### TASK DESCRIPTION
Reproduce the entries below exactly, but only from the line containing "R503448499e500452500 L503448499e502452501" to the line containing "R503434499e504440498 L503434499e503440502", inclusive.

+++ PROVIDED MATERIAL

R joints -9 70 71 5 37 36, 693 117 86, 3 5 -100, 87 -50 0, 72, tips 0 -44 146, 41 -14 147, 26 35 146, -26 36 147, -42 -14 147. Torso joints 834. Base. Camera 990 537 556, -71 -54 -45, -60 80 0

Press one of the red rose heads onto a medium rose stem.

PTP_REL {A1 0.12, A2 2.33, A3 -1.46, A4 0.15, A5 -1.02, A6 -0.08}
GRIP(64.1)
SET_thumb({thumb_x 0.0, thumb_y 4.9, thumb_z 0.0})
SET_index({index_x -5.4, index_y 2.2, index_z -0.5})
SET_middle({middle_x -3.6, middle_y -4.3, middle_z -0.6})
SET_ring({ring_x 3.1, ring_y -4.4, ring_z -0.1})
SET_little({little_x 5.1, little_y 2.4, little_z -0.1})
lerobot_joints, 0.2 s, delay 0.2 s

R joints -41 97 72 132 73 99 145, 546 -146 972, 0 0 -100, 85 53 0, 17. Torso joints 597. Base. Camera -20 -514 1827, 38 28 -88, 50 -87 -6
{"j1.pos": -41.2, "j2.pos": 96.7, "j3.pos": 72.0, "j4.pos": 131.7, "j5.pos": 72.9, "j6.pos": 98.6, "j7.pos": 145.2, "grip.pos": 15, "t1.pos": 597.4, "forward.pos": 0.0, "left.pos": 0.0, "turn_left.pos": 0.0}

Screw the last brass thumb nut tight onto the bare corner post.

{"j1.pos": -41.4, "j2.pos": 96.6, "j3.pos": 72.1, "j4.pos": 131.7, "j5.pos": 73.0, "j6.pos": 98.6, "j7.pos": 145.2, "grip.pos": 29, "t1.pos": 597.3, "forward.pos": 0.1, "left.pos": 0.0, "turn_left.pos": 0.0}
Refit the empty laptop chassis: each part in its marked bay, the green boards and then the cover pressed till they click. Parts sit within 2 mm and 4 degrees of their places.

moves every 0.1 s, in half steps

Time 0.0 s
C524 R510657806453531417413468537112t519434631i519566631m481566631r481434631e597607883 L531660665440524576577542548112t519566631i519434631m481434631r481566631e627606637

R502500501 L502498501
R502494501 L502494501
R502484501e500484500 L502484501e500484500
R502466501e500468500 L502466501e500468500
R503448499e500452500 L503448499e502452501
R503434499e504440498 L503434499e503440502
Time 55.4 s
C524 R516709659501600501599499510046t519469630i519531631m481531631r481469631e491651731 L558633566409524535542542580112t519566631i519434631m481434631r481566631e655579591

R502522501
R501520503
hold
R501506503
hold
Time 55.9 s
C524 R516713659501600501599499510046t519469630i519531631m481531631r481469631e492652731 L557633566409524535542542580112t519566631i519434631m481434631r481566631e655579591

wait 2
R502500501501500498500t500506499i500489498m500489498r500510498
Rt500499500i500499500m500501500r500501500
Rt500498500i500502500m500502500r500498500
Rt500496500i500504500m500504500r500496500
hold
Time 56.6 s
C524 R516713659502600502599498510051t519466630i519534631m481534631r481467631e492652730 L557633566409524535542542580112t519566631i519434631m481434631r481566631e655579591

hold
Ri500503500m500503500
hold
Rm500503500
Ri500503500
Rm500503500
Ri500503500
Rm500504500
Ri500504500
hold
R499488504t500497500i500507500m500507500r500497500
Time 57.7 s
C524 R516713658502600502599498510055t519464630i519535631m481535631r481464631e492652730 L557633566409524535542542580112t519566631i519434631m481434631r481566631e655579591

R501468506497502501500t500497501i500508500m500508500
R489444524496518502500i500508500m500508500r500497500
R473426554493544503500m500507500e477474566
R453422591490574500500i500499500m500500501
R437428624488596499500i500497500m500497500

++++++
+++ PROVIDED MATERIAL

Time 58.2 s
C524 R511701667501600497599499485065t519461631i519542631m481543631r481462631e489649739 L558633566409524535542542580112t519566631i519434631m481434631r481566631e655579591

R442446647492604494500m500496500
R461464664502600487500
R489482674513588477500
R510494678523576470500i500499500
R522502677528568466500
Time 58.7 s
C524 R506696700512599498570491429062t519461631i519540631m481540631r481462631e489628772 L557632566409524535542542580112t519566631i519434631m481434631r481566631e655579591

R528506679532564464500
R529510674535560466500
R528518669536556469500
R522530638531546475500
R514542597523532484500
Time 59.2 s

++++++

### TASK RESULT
R503448499e500452500 L503448499e502452501
R503434499e504440498 L503434499e503440502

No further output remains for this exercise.